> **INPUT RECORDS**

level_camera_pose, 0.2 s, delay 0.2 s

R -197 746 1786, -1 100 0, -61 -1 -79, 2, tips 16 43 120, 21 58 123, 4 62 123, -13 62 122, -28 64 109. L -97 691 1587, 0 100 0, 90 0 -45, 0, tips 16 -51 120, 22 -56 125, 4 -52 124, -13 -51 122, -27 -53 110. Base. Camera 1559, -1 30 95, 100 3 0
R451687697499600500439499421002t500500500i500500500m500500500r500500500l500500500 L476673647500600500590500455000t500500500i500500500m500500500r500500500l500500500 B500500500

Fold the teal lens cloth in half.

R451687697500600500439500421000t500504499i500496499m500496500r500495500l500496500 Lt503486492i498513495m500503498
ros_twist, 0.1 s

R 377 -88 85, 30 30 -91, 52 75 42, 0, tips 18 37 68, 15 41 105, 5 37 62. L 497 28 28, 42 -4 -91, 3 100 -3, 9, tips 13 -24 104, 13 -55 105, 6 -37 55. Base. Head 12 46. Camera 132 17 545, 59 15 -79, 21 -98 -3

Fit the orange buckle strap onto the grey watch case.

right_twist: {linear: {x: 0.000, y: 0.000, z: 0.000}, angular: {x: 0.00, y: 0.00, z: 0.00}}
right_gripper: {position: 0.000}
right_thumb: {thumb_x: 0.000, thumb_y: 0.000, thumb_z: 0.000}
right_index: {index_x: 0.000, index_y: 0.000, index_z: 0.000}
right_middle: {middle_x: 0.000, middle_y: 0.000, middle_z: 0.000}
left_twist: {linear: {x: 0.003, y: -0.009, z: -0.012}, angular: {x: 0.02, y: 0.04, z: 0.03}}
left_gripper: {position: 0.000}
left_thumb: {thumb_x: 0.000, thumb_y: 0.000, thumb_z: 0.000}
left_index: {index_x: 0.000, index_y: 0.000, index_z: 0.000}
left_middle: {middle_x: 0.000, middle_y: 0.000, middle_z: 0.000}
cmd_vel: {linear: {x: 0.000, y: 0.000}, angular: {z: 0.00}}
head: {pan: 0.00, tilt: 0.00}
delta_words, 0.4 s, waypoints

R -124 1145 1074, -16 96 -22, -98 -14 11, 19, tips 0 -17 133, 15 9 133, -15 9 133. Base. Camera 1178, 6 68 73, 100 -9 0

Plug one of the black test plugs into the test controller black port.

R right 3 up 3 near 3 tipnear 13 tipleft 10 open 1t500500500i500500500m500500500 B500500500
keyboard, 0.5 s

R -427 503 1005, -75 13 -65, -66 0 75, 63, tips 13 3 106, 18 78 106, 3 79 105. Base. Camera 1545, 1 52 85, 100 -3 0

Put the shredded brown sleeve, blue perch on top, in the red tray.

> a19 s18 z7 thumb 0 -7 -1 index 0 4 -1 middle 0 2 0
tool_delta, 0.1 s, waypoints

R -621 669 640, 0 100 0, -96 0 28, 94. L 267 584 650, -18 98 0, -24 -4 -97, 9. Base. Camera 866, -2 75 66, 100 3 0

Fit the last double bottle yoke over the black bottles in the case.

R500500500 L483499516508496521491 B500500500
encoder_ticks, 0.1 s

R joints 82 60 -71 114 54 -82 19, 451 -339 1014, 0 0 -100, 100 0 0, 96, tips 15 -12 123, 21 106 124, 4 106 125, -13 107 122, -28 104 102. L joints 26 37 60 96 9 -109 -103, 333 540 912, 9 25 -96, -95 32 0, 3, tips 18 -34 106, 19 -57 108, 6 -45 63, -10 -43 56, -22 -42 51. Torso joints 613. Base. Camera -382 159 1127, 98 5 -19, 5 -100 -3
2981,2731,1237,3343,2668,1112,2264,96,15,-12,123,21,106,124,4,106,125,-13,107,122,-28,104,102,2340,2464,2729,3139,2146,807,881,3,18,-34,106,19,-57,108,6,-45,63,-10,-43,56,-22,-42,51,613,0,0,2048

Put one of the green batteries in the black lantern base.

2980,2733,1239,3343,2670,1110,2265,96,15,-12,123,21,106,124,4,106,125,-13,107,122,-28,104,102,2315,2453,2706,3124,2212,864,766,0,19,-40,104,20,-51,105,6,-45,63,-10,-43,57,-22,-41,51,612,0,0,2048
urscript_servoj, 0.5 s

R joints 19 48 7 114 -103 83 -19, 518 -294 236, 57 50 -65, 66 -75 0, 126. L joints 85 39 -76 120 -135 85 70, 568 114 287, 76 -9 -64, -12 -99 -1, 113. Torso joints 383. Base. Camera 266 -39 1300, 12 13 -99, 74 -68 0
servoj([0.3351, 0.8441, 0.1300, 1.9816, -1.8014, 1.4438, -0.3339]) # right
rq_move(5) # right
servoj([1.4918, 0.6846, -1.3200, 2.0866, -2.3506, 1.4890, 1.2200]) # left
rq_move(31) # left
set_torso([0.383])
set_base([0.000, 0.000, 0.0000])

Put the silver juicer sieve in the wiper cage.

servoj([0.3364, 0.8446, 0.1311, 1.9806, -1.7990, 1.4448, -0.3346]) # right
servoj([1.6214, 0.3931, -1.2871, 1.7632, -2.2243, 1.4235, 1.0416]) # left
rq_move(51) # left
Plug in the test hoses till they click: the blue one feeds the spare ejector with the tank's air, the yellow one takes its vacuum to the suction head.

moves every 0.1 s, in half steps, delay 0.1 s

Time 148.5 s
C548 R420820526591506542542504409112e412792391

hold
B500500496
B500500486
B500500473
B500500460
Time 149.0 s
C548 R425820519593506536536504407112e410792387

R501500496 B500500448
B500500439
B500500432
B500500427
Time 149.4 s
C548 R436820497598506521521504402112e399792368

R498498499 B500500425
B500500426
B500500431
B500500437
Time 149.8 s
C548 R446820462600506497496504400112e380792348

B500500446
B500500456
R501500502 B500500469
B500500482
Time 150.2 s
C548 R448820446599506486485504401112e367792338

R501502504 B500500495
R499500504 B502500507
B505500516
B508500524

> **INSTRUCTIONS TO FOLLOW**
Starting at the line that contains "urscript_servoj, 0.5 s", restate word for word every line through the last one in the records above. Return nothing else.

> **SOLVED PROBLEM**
urscript_servoj, 0.5 s

R joints 19 48 7 114 -103 83 -19, 518 -294 236, 57 50 -65, 66 -75 0, 126. L joints 85 39 -76 120 -135 85 70, 568 114 287, 76 -9 -64, -12 -99 -1, 113. Torso joints 383. Base. Camera 266 -39 1300, 12 13 -99, 74 -68 0
servoj([0.3351, 0.8441, 0.1300, 1.9816, -1.8014, 1.4438, -0.3339]) # right
rq_move(5) # right
servoj([1.4918, 0.6846, -1.3200, 2.0866, -2.3506, 1.4890, 1.2200]) # left
rq_move(31) # left
set_torso([0.383])
set_base([0.000, 0.000, 0.0000])

Put the silver juicer sieve in the wiper cage.

servoj([0.3364, 0.8446, 0.1311, 1.9806, -1.7990, 1.4448, -0.3346]) # right
servoj([1.6214, 0.3931, -1.2871, 1.7632, -2.2243, 1.4235, 1.0416]) # left
rq_move(51) # left
Plug in the test hoses till they click: the blue one feeds the spare ejector with the tank's air, the yellow one takes its vacuum to the suction head.

moves every 0.1 s, in half steps, delay 0.1 s

Time 148.5 s
C548 R420820526591506542542504409112e412792391

hold
B500500496
B500500486
B500500473
B500500460
Time 149.0 s
C548 R425820519593506536536504407112e410792387

R501500496 B500500448
B500500439
B500500432
B500500427
Time 149.4 s
C548 R436820497598506521521504402112e399792368

R498498499 B500500425
B500500426
B500500431
B500500437
Time 149.8 s
C548 R446820462600506497496504400112e380792348

B500500446
B500500456
R501500502 B500500469
B500500482
Time 150.2 s
C548 R448820446599506486485504401112e367792338

R501502504 B500500495
R499500504 B502500507
B505500516
B508500524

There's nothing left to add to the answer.